Tourists cannot bring a car. Not by choice, not by special permit, not by any practical workaround. The municipality grants exemptions only to permanent residents and to off-island businesses that genuinely need motorized transport. Everyone else arrives by ferry from Lauwersoog, walks down the ramp, and chooses between three options: walking, the local Arriva buses, or a rented bicycle from one of the island's rental shops. Bikes are the obvious choice. The island is flat, the longest distance you can reasonably need to cover is a few kilometers, and the main workout you will get is from a North Sea headwind on one half of any given loop. The popular route called Rondje Schier circles most of the island on paved cycle paths and has downloadable GPX tracks on the Dutch automobile club's website.

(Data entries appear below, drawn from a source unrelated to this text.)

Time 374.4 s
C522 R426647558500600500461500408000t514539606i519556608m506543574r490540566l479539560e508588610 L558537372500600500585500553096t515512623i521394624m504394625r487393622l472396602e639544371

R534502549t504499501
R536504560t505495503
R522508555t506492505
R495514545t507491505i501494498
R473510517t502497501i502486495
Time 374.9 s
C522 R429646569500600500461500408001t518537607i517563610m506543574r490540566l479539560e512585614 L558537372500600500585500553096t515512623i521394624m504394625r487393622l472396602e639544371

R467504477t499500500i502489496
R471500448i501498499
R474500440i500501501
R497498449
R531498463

The North Sea side of the island carries one of the largest beaches in the Frisian chain - kilometers of broad sand divided by numbered marker poles. The Wadden Sea side is the opposite kind of landscape: salt marsh, tidal flat, the half-water half-land that the tides reveal and reclaim twice a day. The Westerplas, a freshwater lake near the village, draws spoonbills in the breeding season - the wading birds with the flat bills sieving the shallows. The eastern tip of the island, the Balg, is a sandflat that some scientists think will eventually be separated from the rest by ongoing erosion of the 650-meter-wide beach connecting it. The process is slow enough that no one is in a hurry, but on a long enough timeline Schiermonnikoog may become two islands.

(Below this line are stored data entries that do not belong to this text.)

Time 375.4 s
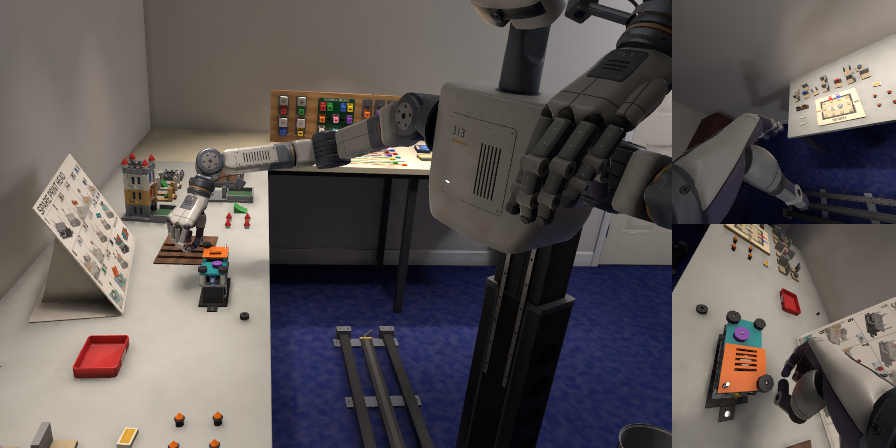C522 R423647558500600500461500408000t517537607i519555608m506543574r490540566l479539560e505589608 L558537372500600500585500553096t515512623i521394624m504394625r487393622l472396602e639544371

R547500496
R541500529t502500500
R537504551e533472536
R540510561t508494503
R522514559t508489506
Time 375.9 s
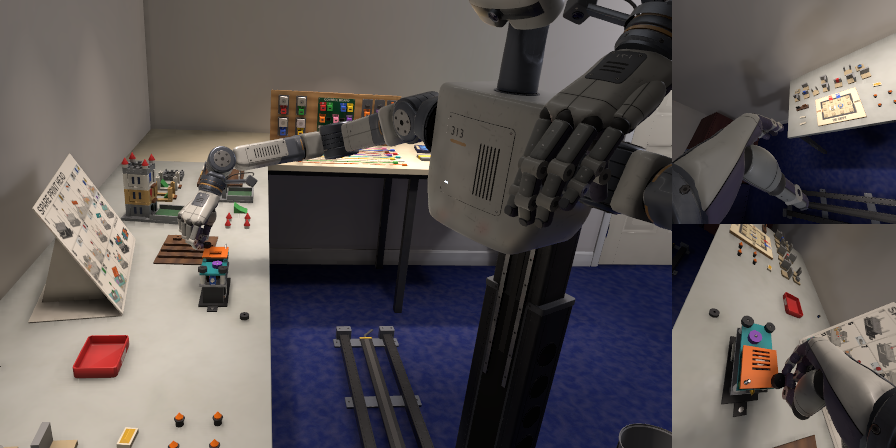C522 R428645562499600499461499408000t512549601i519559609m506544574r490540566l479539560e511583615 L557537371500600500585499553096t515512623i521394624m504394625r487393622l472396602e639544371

Schiermonnikoog is a designated dark sky area, one of the few places in the Netherlands where the Milky Way is easily visible from a road. The combination of low population, the surrounding Wadden Sea, and the active management of artificial light makes the night side of the island one of its main attractions in late summer and autumn. The brewery on the island produces a beer called Schierse Hippo, sold in the supermarket and at most beach pavilions, bars, and restaurants. Hotel van der Werff in the village is one of the older buildings, the kind of place with creaking floors and a long guestbook. Hotel Graaf Bernstorff, named for the German count who once owned the place, marks its entrance with the bleached jawbone of a whale. The mix of histories on this island is small and dense.

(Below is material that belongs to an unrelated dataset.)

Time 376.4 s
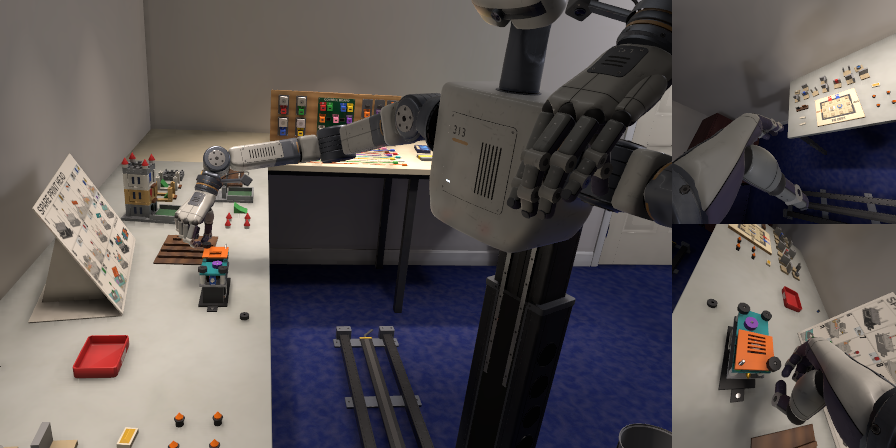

Coordinates 53.49N, 6.225E. Schiermonnikoog is the easternmost inhabited West Frisian Island, a thin east-west barrier about 18 km long between the North Sea and the Wadden Sea. From 2,000-5,000 ft AGL it reads as a clear bar of dune, pine forest, polder, and salt marsh with the single village near the western end and a long uninhabited tail trailing east toward the sandflats of Balg and the uninhabited island of Rottumerplaat. Groningen Airport Eelde (EHGG) lies about 30 nm south. Leeuwarden Air Base (EHLW) is about 35 nm southwest. Ferries from Lauwersoog on the mainland are visible crossing the channel; the ferry harbor at Veerdam is at the southwest corner of the island.